= 2020 Ivorian protests =

Anti-government protests in Ivory Coast

The 2020 Ivorian protests were a series of massive rioting and increasingly violent street demonstrations adding to the growing massive street protests and civil disorder sweeping Ivory Coast. The protests were against the results and the re-run of president Alassane Ouattara. These protests were major anti-government opposition protests, and consisted of supporters of opposition protests in Abidjan and other cities in support of democratic reforms. Protesters used nonviolent tactics but met with intense violence back from the riot police.

==Background==
The protests surrounded president's Alassane Ouattara bid for a third term in running for the 2020 Ivorian presidential election, which reignited weeks of violent demonstrations that left six dead. As the popular uprising intensified, the government began to ignore and target opposition members and opposition supporters, calling them criminals and targeting a violent crackdown on the demonstrators and even burning the homes of opposition member participating in the 31 October elections.

==Protests==
Pro-democracy riots first began as strikes in March and April, against lockdown in Cote d’Ivoire as a result of the COVID-19 pandemic. Anti-Alassane Ouattara protests rocked the country, mainly the Christian south, sparking fears of a civil war. Thousands rallied on 12–21 September in Abidjan, which is where all the protests began and were taking place.

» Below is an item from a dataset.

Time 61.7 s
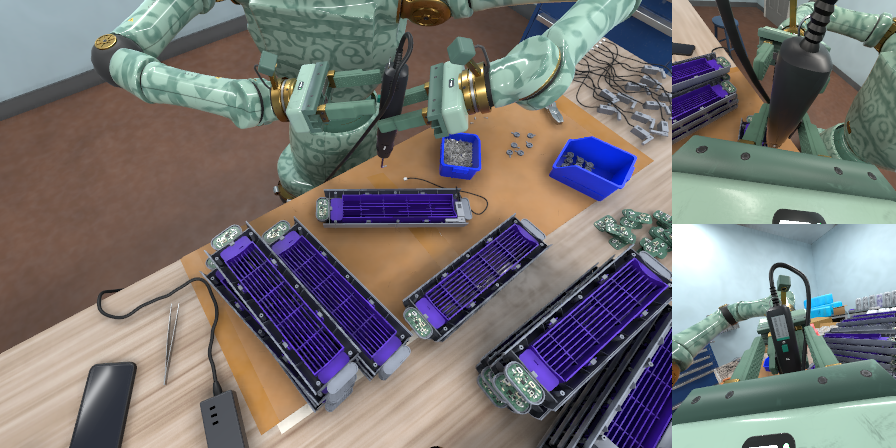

After the civil unrest and opposition protests, the government crackdown became severe, with at least 85 killed in the protest movement altogether. Protesters gathered and called for free elections and the resignation of president Alassane Ouattara. The violence that marred the nation was one of the largest opposition demonstrations and bloodiest actions since the 2010-2011 Ivorian crisis.

Hundreds of thousands took to the streets in popular civil disobedience in October, before the 2020 Ivorian presidential election. Election protests erupted and bloody crackdowns and vigilante mob attacks were carried out against protesters as the opposition called on strikes to be held nationwide after the results of the election were announced. After 5 days of violent clashes and intense remonstrances, 30+ protesters were killed. Protests ceased shortly thereafter.